In this absurdly titled little work, a poet and biographer of women (The Red Shoes: Margaret Atwood, Starting Out, not reviewed; English/Univ. of Toronto) retells the old story of a woman’s obsessive passion for a self-centered man, then meditates on its themes.
It’s a familiar story: a woman with nothing to lose meets the one; they have an intense and delicious affair; she ends up heartbroken. In this modern version, shorn of Medea’s vengeance and Dido’s melodrama, Sullivan’s brief narrative provides points of entry for a sequence of episodic essays, most juxtaposing romantic fictions with factual love affairs: Dante and Beatrice, Sartre and Beauvoir, Jane Eyre and Jean Rhys. The prose, simple, intimate, and direct, and the quietly confident imagery lend force and clarity to a few salient observations about the trap of romantic obsession. But the overall effect is thin and inconsequential. Sullivan negotiates the turns between bits of memoir, biography, belles-lettres, and feminist pop psychology well enough, but each of these genres, except possibly the last, demands a depth or rigor that just isn’t there. The choice of texts is too arbitrary (not a syllable of Shakespeare), the thinking too shallow, the analysis too sloppy (the section on Charlotte Brontë gets wrong both an important plot element and the sequence in which two works were written) to convey either intellectual or scholarly authority. Despite some autobiographical passages, the writing is not intensely personal enough to carry the punch of an idiosyncratic self.

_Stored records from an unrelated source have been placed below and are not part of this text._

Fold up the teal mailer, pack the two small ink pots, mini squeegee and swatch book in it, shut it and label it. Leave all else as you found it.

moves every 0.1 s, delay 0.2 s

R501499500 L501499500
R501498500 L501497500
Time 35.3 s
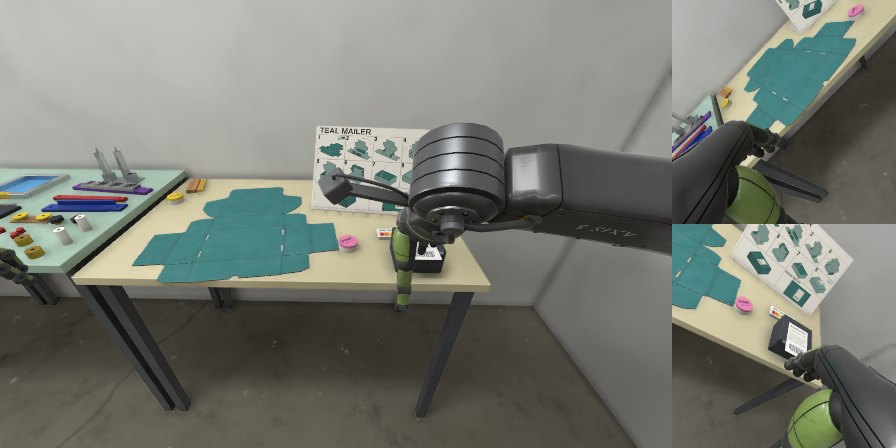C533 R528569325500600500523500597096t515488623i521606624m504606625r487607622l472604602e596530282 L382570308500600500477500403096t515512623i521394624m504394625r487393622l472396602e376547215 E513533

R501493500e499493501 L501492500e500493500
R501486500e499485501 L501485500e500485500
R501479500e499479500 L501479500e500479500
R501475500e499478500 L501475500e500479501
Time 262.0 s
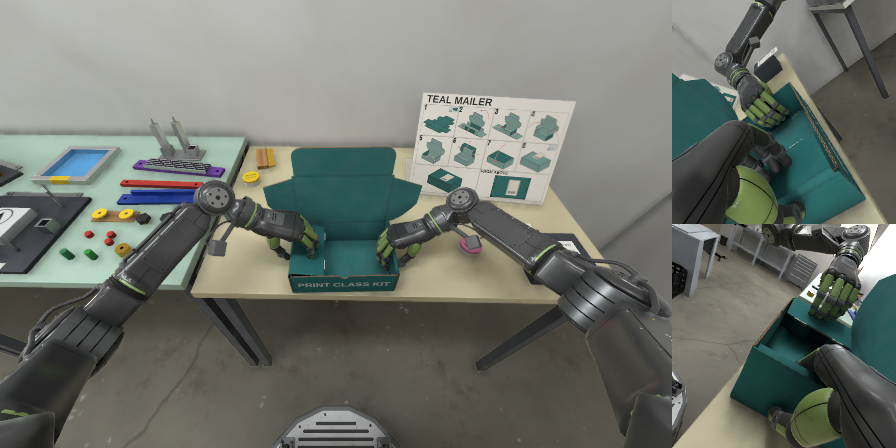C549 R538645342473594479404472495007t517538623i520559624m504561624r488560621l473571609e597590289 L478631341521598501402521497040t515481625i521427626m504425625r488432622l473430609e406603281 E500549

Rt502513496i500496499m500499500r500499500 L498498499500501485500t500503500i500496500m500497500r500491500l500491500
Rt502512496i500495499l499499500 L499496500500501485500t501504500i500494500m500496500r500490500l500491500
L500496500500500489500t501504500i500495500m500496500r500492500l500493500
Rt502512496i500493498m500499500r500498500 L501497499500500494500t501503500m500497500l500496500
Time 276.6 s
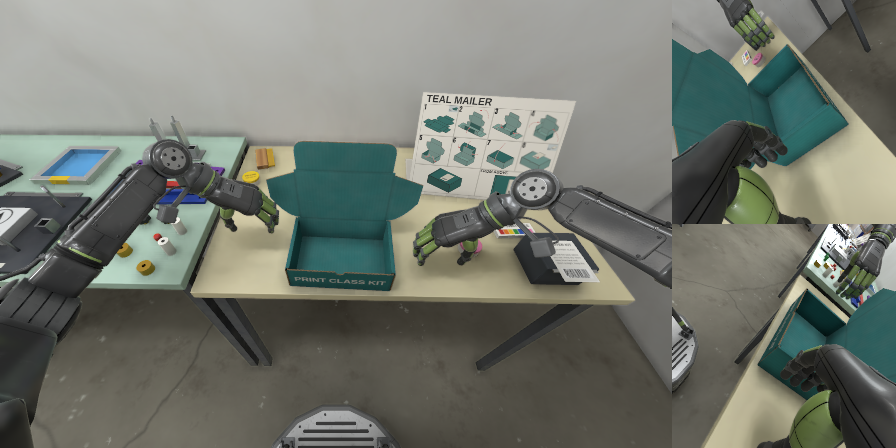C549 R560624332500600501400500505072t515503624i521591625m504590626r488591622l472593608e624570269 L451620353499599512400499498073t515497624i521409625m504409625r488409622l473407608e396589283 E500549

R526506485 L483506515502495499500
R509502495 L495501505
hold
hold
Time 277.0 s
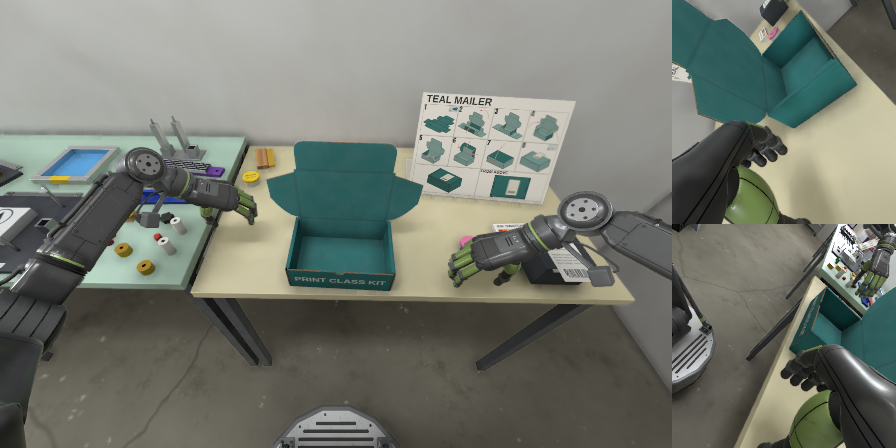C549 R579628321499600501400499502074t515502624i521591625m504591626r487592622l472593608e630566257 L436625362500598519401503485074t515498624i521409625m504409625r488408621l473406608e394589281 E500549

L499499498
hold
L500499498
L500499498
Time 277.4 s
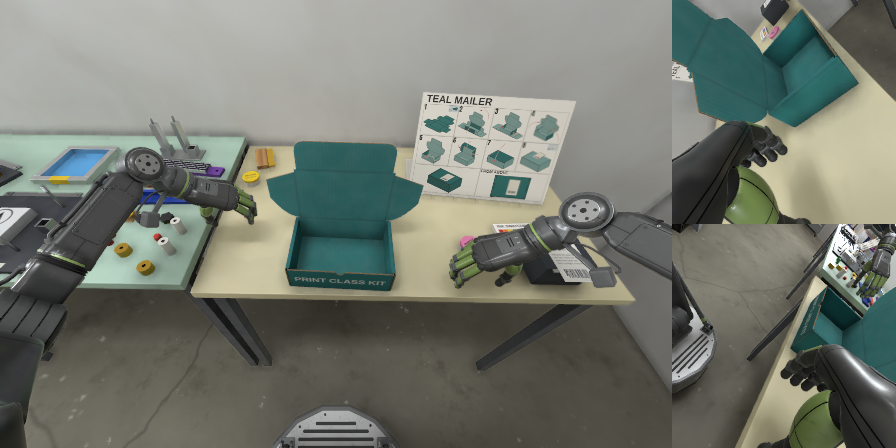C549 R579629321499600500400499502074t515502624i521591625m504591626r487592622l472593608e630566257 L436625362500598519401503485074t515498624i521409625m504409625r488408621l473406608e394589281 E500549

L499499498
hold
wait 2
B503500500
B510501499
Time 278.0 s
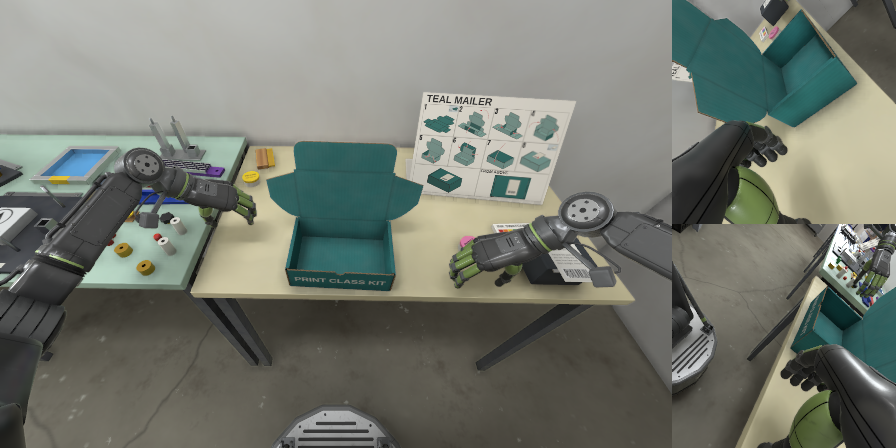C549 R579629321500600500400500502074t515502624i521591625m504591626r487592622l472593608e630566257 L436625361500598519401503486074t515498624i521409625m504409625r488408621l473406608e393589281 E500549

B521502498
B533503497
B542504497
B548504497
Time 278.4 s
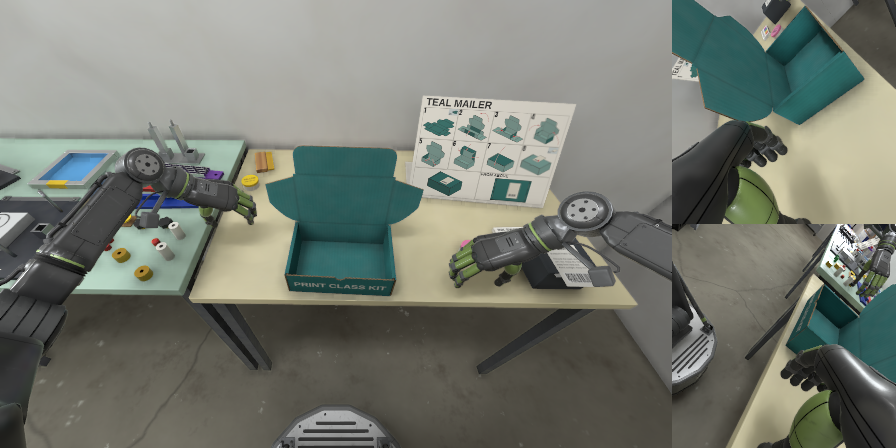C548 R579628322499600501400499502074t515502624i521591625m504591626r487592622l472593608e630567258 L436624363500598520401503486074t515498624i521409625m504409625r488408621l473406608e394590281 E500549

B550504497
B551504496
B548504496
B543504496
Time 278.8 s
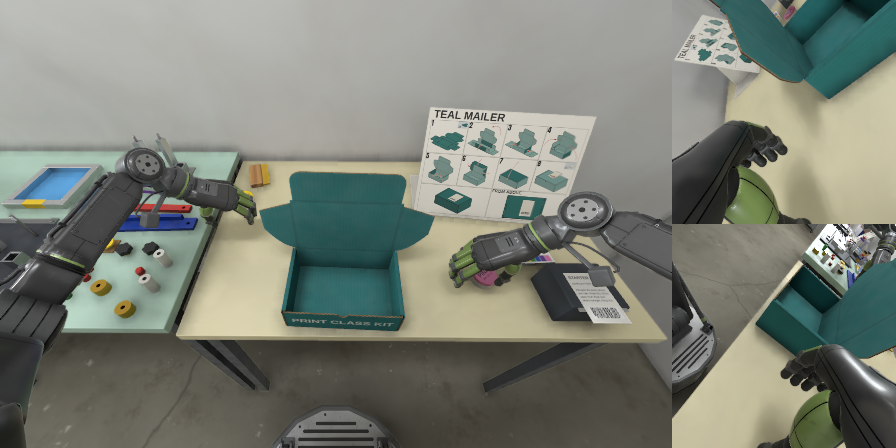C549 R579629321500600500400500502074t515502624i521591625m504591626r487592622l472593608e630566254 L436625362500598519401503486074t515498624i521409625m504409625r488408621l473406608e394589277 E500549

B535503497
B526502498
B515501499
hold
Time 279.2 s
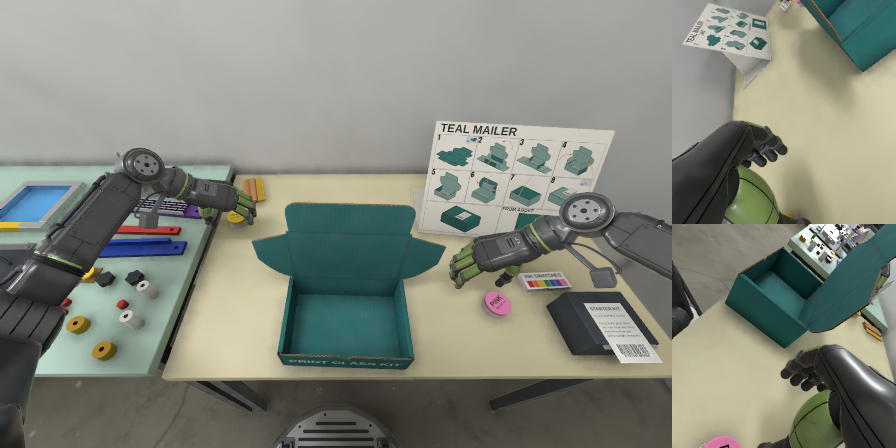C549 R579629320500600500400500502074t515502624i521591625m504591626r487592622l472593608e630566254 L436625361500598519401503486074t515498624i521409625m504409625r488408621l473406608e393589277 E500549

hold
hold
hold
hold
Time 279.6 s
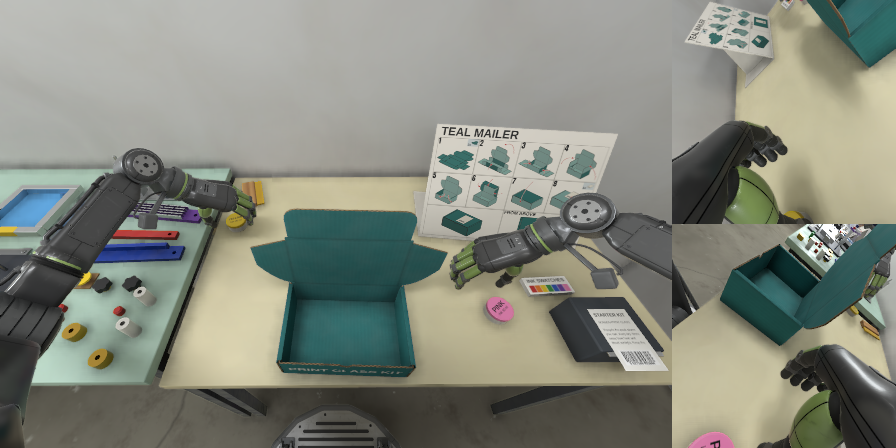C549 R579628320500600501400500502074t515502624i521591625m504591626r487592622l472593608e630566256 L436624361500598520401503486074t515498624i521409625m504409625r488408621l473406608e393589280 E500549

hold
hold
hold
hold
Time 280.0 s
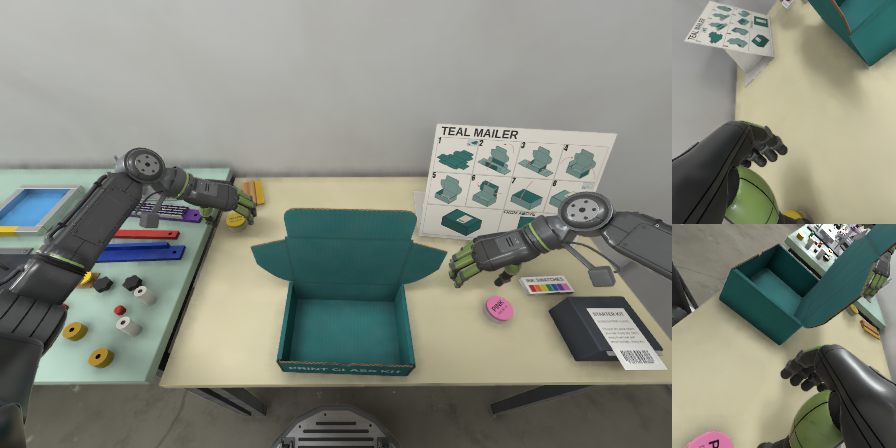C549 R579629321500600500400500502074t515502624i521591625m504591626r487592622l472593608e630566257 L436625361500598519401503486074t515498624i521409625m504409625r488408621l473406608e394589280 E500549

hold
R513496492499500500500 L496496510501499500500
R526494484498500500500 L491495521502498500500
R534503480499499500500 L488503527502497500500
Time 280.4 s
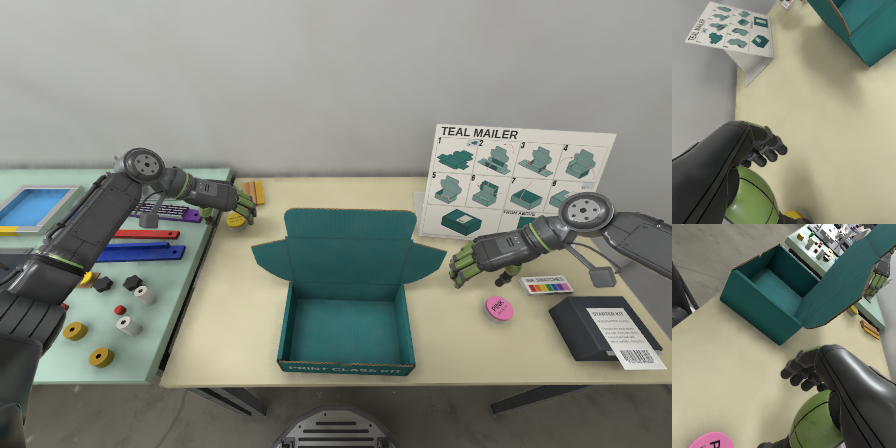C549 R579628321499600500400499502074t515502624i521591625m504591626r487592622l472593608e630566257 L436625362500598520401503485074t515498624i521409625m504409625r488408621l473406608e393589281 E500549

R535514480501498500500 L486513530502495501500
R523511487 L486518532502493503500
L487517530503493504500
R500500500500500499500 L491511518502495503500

So pop psychology wins after all: Sullivan ends with a coda to the original story that amounts to nothing more than a self-esteem lesson in the mode of Ms., circa 1985. And while it may seem unfair to criticize a study so small for neglecting women’s passion for other women, the consistency of that neglect in writing that purports to be about “women” in general grows tiresome.
Highbrow self-help for heterosexual women over 30.